UWB CSS590 C: Special Topic in Computing:

Introduction to NLP

(Spring 2017)

 

Yuval Marton

When:  Monday/Wednesday from 8:00pm to 10:00pm, 3/27/2017 to 6/9/2017 (last class 5/31/2017)

Where: UW1 031
Canvas Discussions: discussion board
Canvas Assignments: homework submission dropbox
 

Instructor: Yuval Marton, PhD

Homepage: here and there

Contact: gmail: yuvalmarton or ymarton at_uw

Office hours: catch me before or after class. Or email me to set a time to talk. Skype: yuvalmarton

 

 

Course description

This class will cover the basics of Natural Language Processing (NLP) including: linguistic diversity, part-of-speech tagging and syntactic parsing, semantic representation in vector space (e.g., word2vec), semantic similarity, paraphrasing, and machine translation. We will also cover some basics of Natural Language Understanding (NLU) and dialog systems (bots). We will explore combining linguistic knowledge with data-driven statistical methods, such as: using syntactic parses in NLU; augmenting NLU models with synonyms, paraphrases, and/or other semantic information resources; using different representations to capture linguistic generalizations (e.g., word2vec, GloVe). After this class, students will understand the basics of NLP/NLU; demonstrate hands-on capability in NLP/NLU coding, and articulate approaches to improving a NLP/NLU task or application, such as parsing, paraphrasing, or a dialog system (bot); be able to understand, present and critique NLP/NLU research papers (useful for both academic and industry roles); and potentially work on original improvements of or solutions to NLP/NLU problems, which can lead to academic publications.

Prereqs:

Recommended you know, or helpful if you refresh your memory or take a quick tutorial soon:

-          2+ years programming experience. You will need to code. Python knowledge is useful but not mandatory. You can probably pick up what you need as you go.

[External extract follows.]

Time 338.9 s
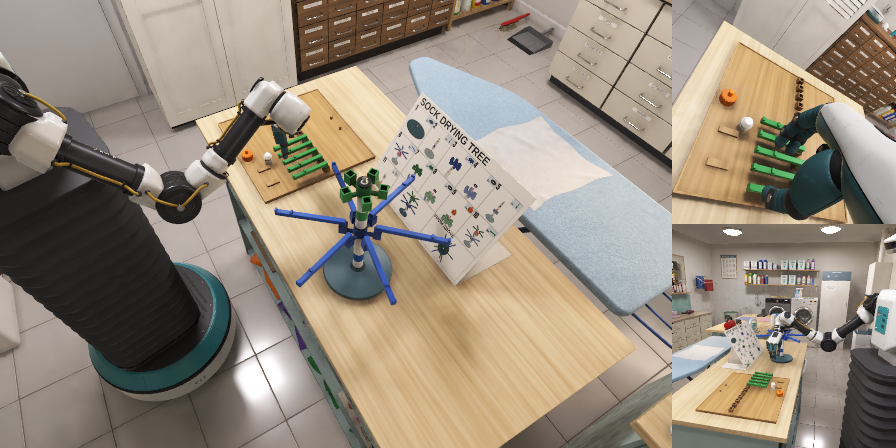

-          Basic statistical concepts (e.g., conditional probability, distribution, statistical significance tests)

-          Machine Learning course and/or background (but you don’t need to be an expert J )

-          Basic knowledge of data structures, algorithms, systems-related issues (linux, working with a computing cluster), read/process/write datasets (from database or text)

-          Love of language! (Great if you also know some Linguistics)

Contact me if you are not sure you have sufficient background.

 

Term project (which may be done in pairs or teams of 3, depending on number of registered students) will involve improving an existing baseline solution by applying a linguistic resource, representation, or method. While positive results (significant improvements) are always exciting, deep analysis of negative results (what went wrong and why) is also acceptable, and in fact, recommended. You may choose a topic from the course’s pre-defined list, or come up with your own (real world issue - subject to instructor approval). More details during class and on Canvas.

Project ideas: here, and may be periodically updated. But don’t wait for me, start reading papers, further chapters in SLP (the textbook), consult with friends, etc.

 

Assignment and Project submission: Using Catalyst.

Late submission policy: up to 24 hours: 10% score penalty. Up to 48 hours: 20% score penalty. Later: 0. Please contact me (before the deadline if you can!) if you have an emergency (e.g., medical) preventing you from submitting on time, to avoid penalty.                                                                                                                              

Guidelines for paper presentations and discussions

Quick link to class schedule and assignments. (Note: deadlines on Canvas take precedence!)

Language in Ten Minutes (L10)

 

Slides and recordings

Slides and further materials are here.

Recordings: I will post a message on the discussion board.

 

Textbook

Recommended: Speech and Language Processing, 2nd Edition, by Jurafsky and Martin. Free draft of 3rd Edition here.

Also recommended:

·  Yoav Goldberg. A Primer on Neural Network Models for Natural Language Processing [link]

·  Ian Goodfellow, Yoshua Bengio, and Aaron Courville. Deep Learning. MIT Press. [link]

 

Office Hours, Questions, Problems: If you have any problem with this course, please talk to me as soon as possible.  I would like to help in any way I can, but I have to know there is a problem. If you fall behind in this class, it will be difficult to catch up. I am usually available before or after class, but you can always contact me via email or Skype.

Disability, Access and Accommodations: If you have already established accommodations with Disability Resources for Students (DRS), please communicate your approved accommodations to me at your earliest convenience so we can discuss your needs in this course.

If you have not yet established services through DRS, but have a temporary health condition or permanent disability that requires accommodations (conditions include but not limited to; mental health, attention-related, learning, vision, hearing, physical or health impacts), you are welcome to contact DRS at 425-352-5307 or drs@uwb.edu. DRS offers resources and coordinates reasonable accommodations for students with disabilities and/or temporary health conditions. Reasonable accommodations are established through an interactive process between you, your instructor(s), and DRS. It is the policy and practice of the University of Washington to create inclusive and accessible learning environments consistent with federal and state law.